Casarez had run out of money for his startup and was homeless. Now he's received hundreds of job offers, including one from Google, he told The New York Post .

I spoke with Casarez by phone and he told me that he'd like to return to the corporate or startup world for now, but he "absolutely" plans to try entrepreneurship again. "I don't think I'll ever give up on pursuing that dream," he said. "It is a dream of mine to be able to build something that's going to help society."

At one point after he ran out of money, his vehicle was repossessed. "I just felt down in the gutter," Casarez said. "I just completely went off the grid for a bit. It was a very depressing period. But I wasn't going to let that hold me down."

When he came up with the idea of passing out résumés on the highway, he thought, "Let me give this one last shot."

Casarez isn't discouraged by his failure to launch his tech startup.

Casarez isn't especially disappointed at the way things turned out with his startup. "Sometimes you have a lot of failures before you have success," he said.

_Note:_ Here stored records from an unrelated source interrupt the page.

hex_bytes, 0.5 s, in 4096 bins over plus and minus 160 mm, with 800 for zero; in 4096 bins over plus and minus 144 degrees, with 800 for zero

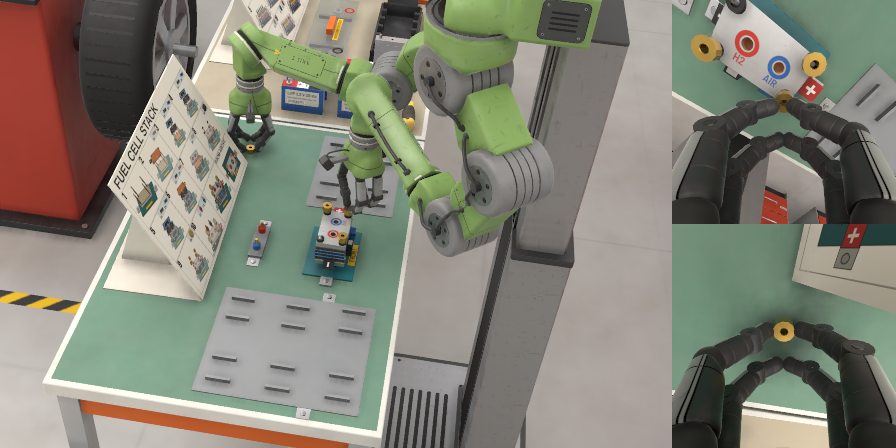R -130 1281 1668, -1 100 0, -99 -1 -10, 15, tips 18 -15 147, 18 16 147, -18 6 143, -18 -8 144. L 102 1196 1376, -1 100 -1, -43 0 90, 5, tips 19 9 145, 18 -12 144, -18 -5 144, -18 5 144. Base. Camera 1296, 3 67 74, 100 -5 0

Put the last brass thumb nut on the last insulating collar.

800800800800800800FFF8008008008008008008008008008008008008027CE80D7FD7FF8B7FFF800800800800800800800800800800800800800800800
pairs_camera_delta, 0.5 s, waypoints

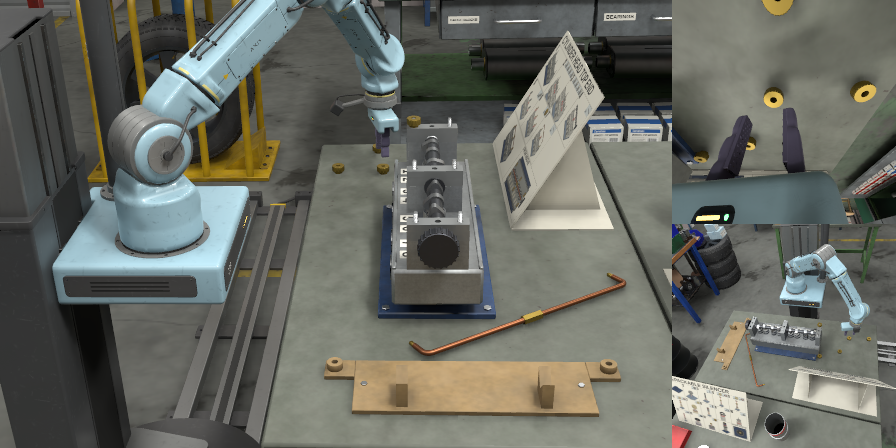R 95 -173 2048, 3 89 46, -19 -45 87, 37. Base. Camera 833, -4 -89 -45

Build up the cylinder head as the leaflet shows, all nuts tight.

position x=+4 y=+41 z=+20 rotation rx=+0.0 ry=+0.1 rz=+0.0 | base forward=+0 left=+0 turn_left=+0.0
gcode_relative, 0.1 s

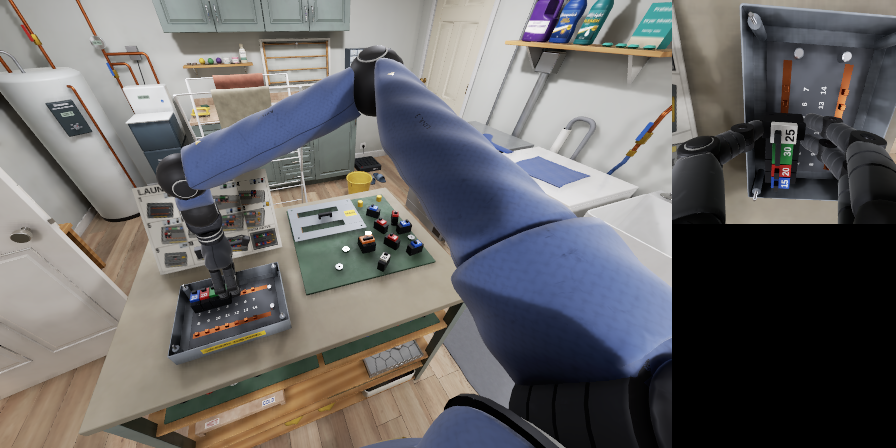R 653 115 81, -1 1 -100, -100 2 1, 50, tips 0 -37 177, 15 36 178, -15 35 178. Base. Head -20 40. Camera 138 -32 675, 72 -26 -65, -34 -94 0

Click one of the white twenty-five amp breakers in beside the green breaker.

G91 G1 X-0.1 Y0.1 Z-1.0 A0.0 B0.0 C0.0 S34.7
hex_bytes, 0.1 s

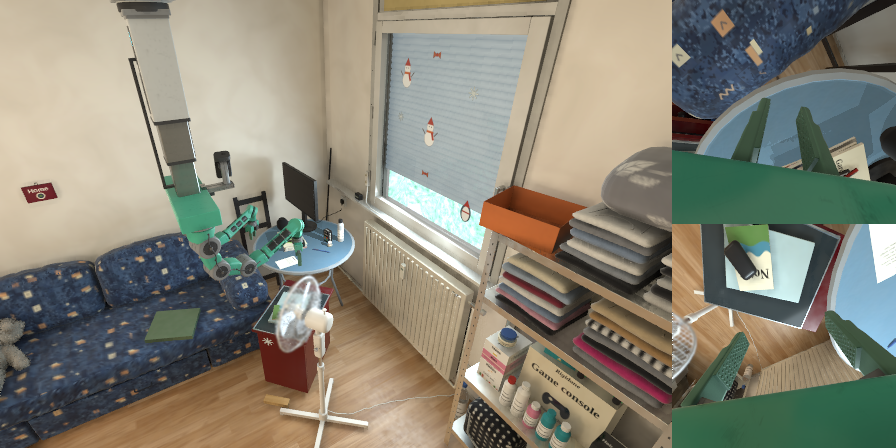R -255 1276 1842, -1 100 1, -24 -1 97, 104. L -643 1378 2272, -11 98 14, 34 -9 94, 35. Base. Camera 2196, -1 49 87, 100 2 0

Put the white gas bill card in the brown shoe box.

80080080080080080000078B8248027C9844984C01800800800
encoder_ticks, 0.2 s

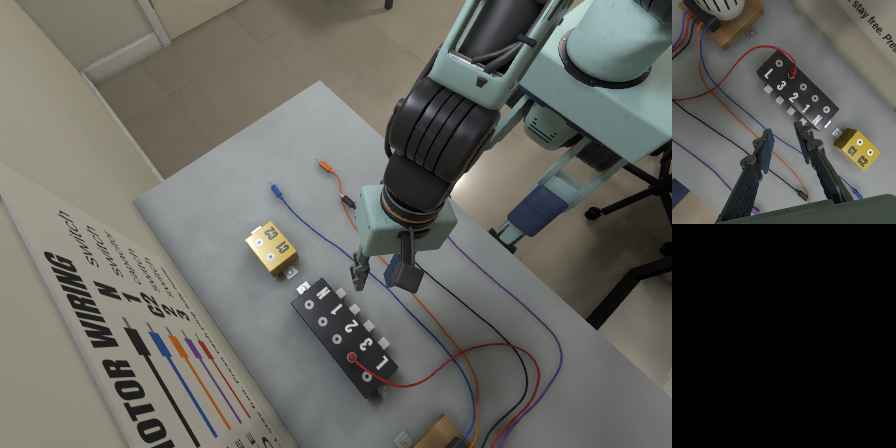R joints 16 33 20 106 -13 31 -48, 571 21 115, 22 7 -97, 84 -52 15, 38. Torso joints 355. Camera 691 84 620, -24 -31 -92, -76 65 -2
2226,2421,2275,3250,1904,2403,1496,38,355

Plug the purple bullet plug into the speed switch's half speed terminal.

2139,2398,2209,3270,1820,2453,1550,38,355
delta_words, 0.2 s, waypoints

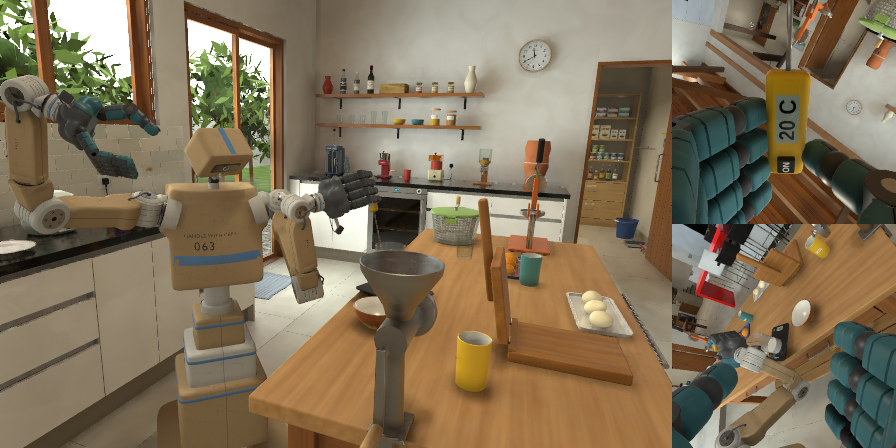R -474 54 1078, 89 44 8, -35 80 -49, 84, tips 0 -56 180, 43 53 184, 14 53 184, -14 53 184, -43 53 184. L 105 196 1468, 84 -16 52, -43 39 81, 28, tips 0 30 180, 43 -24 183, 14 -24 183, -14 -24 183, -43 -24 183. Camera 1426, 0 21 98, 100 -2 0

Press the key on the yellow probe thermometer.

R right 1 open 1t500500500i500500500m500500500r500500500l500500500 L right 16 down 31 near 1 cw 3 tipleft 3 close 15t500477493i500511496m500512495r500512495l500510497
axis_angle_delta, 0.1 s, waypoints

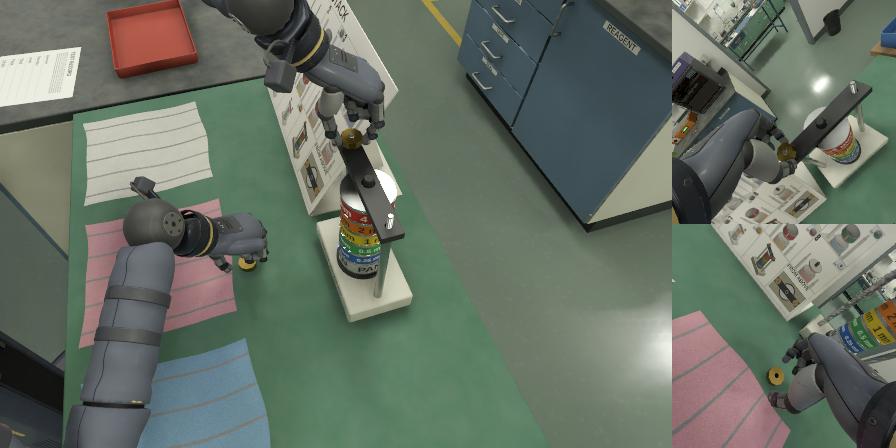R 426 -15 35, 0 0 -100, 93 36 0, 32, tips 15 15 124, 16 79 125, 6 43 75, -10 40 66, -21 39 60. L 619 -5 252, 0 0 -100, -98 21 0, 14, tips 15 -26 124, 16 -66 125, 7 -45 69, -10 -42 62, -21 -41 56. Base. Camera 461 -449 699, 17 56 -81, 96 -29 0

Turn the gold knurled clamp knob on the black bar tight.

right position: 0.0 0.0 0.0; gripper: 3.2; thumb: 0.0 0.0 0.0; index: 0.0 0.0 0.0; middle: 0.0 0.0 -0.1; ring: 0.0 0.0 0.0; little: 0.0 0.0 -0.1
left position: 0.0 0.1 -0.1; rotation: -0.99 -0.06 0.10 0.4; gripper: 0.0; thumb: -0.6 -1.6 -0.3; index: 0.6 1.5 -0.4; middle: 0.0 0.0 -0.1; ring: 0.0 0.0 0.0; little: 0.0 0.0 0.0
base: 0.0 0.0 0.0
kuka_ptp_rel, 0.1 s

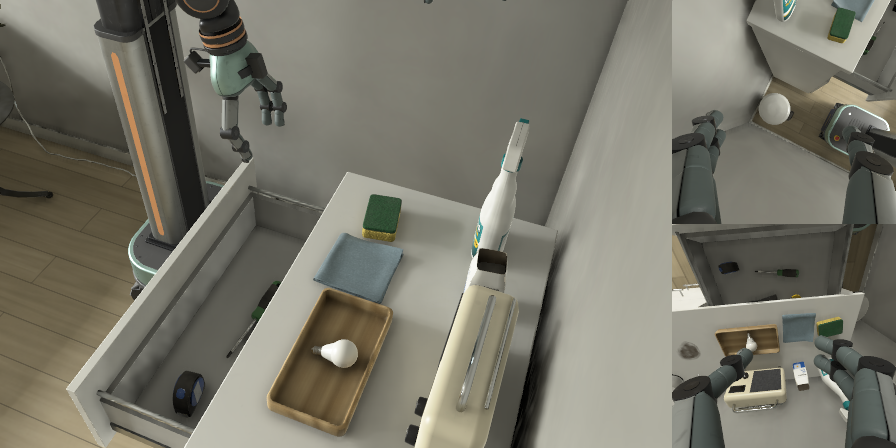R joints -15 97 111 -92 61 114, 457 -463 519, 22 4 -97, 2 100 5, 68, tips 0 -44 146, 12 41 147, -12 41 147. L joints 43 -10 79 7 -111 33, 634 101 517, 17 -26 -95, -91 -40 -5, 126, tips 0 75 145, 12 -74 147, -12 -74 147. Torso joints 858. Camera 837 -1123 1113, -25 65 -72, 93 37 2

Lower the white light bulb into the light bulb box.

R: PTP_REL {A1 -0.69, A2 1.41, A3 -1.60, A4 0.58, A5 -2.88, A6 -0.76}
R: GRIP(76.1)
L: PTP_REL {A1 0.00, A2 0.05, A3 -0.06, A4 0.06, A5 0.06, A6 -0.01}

I asked Casarez if he was at all influenced by "entrepreneurship porn," a term coined by Morra Aarons-Mele to describe stories about the supposedly glamorous lifestyle of company founders.

"I did my research," he said. That's why he practiced living out of a van even when he was in Austin, Texas, working for GM.

Despite the notoriously poor odds of startup success, "I told myself, would I rather be on my deathbed knowing I didn't take the risk or knowing that I did? That's what really pushed me to leave the comfort of working at GM," Casarez said.

His advice for other people who want to strike out on their own? "Never give up. If you have a dream, pursue it. Take a risk, because you never know what the end result will be." As for the tumultuous past year of his life, Casarez said, "All I feel is it's a bump in the road."

Shana Lebowitz is a strategy reporter for Business Insider.